Endocrine Abstracts

Background: Differences/disorders of sex development (DSD) affect ~1% of live births and involve chromosomal, gonadal, or genital abnormalities. Diagnosis is often lengthy and inconclusive, with gonadal dysgenesis yielding a genetic diagnosis in only ~50% of cases. We aimed to increase DSD diagnostic yield by identifying causative DSD genes.

Methods: We report a 46,XY DSD patient presenting with perineal hypospadias, clitoromegaly, and cryptorchidism. Whole exome sequencing (WES) was performed, and variants were prioritized based on allele frequency, predicted pathogenicity, and relevance to sex development pathways, leading to the identification of a compound heterozygous DMRT3 variant. Functional effects were assessed using two luciferase reporter assays in HEK293T cells. An ESR1 promoter–luciferase construct was used to measure the impact of wild type and variant DMRT3 proteins on ESR1 transcription. A p4xDMRT luciferase reporter containing synthetic DMRT1 binding sites was used to evaluate how the DMRT3 variants influence DMRT1 mediated transcriptional activation.

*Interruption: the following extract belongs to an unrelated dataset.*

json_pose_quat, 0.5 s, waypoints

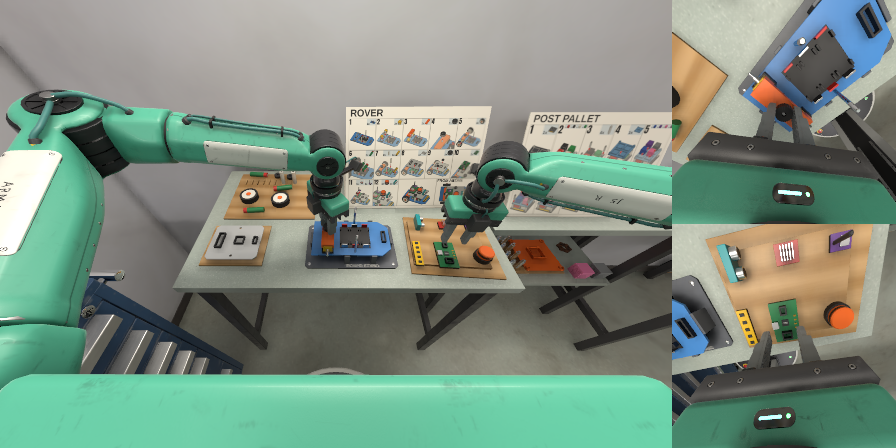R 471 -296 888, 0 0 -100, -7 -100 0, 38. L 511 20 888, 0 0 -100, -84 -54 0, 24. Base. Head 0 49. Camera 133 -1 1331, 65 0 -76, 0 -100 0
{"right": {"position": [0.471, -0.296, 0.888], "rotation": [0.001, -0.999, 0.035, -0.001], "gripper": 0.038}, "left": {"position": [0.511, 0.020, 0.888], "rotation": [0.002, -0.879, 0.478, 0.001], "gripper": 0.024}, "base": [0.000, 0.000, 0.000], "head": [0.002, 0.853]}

Results: WES identified a compound heterozygous DMRT3 variant, which was prioritized as the most plausible genetic contributor. In the ESR1 promoter assay, both DMRT3 variants produced increased promoter activity compared with wild type DMRT3, indicating a potential gain of function effect on ESR1 regulation. Consistent with prior findings that DMRT1 preferentially forms heterodimers with DMRT3 rather than homodimers (Murphy, 2007), our p4xDMRT luciferase assay showed that DMRT3 suppressed DMRT1 driven transcriptional activation. Notably, the DMRT3 variants exhibited even stronger suppression than the wild type. Together, these results demonstrate that DMRT3 can inhibit DMRT1’s ability to bind and activate its target sites, and that the patient specific variants enhance this inhibitory effect.

Conclusions: These findings implicate DMRT3 variants as contributors to 46,XY DSD through dual disruption of sex determining pathways. By increasing ESR1 promoter activity while suppressing DMRT1 dependent transcription, the variants appear to shift the balance between pro testicular and pro ovarian signaling. This work highlights a previously unrecognized role for DMRT3 in human gonadal development and supports its relevance as a candidate gene in DSD, with potential implications for improved genetic diagnosis and future therapeutic strategies.